Selmer Arzt: „Für die Fehler der Politik vor deren Karren gespannt“

Impfung

Allgemeinmediziner Dr. Frank Vorspohl ist mit der Impfstrategie, die der Bund vorgibt, nicht einverstanden. Unnötig riskant sei das. Damit spricht er vielen seiner Kollegen aus der Seele.

Selm

, 18.05.2021, 19:35 Uhr / Lesedauer: 2 min
Dr. Frank Vorspohl fühlt sich als "Spielball der Politik".

Dr. Frank Vorspohl fühlt sich als "Spielball der Politik". © Vorspohl

Ab dem 7. Juni soll sich jeder, unabhängig von der bisherigen Priorisierung, impfen lassen können.
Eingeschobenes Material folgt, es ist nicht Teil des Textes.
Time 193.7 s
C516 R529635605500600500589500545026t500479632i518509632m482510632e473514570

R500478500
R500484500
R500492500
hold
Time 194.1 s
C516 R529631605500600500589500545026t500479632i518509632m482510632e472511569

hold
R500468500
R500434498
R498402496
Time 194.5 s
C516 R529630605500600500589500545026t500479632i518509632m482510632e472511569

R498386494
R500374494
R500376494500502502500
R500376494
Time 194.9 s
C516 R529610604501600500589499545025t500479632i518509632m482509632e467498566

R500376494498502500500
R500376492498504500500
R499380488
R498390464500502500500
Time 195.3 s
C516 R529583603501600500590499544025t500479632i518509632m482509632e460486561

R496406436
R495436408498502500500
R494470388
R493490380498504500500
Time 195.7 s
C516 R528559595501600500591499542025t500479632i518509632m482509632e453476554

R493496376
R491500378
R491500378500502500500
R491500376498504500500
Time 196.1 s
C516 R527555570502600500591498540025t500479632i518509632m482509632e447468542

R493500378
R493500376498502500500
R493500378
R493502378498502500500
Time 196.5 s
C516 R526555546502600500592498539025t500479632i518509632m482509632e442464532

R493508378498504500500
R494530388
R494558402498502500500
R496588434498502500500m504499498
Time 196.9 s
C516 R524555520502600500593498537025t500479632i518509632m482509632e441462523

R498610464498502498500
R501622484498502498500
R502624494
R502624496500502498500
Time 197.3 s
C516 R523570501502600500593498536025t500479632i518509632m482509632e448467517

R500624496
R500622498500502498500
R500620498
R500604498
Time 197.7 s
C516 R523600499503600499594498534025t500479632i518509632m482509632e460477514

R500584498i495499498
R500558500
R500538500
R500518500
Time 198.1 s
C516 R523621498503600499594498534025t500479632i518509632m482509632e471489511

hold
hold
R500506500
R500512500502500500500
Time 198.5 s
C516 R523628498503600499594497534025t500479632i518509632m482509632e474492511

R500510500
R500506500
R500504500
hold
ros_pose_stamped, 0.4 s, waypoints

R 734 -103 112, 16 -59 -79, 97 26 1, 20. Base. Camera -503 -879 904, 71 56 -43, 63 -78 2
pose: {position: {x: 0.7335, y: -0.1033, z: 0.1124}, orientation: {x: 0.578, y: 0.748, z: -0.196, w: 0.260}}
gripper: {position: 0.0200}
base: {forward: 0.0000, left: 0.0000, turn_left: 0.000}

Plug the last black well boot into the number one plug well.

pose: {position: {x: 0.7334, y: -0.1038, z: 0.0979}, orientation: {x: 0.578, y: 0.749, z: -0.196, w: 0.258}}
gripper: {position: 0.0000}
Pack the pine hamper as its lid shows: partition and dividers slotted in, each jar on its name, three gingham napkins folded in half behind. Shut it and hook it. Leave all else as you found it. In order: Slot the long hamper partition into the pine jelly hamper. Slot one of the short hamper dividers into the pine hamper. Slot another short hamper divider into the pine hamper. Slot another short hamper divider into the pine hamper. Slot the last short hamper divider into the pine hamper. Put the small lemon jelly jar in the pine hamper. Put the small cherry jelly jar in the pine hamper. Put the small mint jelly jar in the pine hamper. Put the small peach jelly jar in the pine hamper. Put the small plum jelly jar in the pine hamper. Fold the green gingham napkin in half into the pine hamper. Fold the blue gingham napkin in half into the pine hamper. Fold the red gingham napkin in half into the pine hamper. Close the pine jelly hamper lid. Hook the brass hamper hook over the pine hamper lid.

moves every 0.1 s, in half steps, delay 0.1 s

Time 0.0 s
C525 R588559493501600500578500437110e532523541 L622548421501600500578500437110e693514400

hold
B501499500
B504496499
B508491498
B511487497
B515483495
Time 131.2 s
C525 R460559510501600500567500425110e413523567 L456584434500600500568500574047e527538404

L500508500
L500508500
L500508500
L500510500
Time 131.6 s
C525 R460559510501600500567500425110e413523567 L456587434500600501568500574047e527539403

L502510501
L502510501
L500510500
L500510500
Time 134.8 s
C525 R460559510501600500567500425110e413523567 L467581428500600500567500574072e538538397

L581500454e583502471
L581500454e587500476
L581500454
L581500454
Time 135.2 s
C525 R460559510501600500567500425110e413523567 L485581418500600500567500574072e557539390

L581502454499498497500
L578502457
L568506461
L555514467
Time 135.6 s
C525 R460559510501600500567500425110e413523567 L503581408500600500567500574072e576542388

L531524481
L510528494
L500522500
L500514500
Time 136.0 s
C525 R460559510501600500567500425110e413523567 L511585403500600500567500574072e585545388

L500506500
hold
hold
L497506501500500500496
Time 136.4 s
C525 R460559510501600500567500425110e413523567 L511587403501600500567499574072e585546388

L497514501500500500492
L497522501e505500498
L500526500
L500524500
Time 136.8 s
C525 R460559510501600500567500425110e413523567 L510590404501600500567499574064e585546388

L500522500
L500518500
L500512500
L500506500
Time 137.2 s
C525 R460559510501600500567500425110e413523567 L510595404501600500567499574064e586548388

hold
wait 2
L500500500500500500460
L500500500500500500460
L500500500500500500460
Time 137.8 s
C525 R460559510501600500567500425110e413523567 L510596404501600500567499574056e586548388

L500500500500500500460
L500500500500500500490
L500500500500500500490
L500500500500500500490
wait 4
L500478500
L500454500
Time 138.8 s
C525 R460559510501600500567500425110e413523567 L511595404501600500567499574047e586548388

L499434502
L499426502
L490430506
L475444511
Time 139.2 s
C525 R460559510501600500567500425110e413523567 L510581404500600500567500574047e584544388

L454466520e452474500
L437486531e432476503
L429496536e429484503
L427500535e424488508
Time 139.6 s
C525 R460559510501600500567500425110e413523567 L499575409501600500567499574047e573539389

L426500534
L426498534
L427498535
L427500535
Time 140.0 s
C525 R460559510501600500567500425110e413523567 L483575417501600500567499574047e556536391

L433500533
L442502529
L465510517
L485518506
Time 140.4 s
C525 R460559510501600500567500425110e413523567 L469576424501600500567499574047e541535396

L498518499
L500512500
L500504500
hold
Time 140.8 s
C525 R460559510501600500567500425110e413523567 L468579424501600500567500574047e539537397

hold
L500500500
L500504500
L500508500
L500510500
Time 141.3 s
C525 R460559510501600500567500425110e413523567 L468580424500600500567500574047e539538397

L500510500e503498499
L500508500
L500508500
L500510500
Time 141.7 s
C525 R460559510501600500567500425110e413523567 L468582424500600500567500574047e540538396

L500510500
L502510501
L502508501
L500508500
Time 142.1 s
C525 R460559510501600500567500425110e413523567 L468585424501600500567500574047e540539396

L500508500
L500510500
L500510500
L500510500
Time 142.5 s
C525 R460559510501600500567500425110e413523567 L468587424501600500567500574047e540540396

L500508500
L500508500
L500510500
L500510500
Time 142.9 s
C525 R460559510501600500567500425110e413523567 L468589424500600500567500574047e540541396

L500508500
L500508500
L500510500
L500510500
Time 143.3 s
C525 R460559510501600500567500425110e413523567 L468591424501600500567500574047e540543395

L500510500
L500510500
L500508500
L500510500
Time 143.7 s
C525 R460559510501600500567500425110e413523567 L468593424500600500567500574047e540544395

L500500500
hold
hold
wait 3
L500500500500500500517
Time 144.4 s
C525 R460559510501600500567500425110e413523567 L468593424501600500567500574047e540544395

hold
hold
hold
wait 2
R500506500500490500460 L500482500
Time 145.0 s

Die Hausärzte, die dem zu erwartenden Ansturm gerecht werden sollen, würden zum „Spielball der Politik“, sagt Dr. Frank Vorspohl, Allgemeinmediziner mit Praxis an der Ludgeristraße. „Die Politik sagt impfen, impfen, impfen, aber aktuell fehlt es einfach an geeignetem Impfstoff dafür.“

Das Problem: Biontech, das zurzeit unter den in Deutschland verfügbaren Impfstoffen am besten abschneidet, sei nicht in ausreichender Menge vorhanden. Zwar bekam Vorspohl für seine Praxis in der vergangenen Woche 46 Impfdosen, darunter 36 mit dem Impfstoff Biontech, geliefert (der Rest enthielt Astrazeneca), doch der soll nun für die Zweitimpfung der priorisierten Impflinge verwendet werden. Für alle anderen Impfwilligen bleibt Astrazenca. Und das wiederum sollte, zumindest gemäß der Empfehlung der Ständigen Impfkommission (Stiko), nur an Menschen, die älter als 60 Jahre sind, verimpft werden.

Risiko für Jüngere

Denn: „Nach der Impfung mit dem Astrazeneca-Impfstoff sind Fälle von Blutblättchenarmut in Kombination mit thrombotischen Ereignissen aufgetreten“, heißt es auf einem aktuellen Informationsblatt des Robert-Koch-Instituts. Aufgefallen seien vor allem Hirnvenenthrombosen. Mit Stand vom 15.4. sind die bei 59 von von 3,7 Millionen Geimpften aufgetreten. „Einige davon sind tödlich verlaufen“, heißt es. Und: 95 Prozent der gemeldeten Nebenwirkungen traten bei Personen unter 60 Jahre auf.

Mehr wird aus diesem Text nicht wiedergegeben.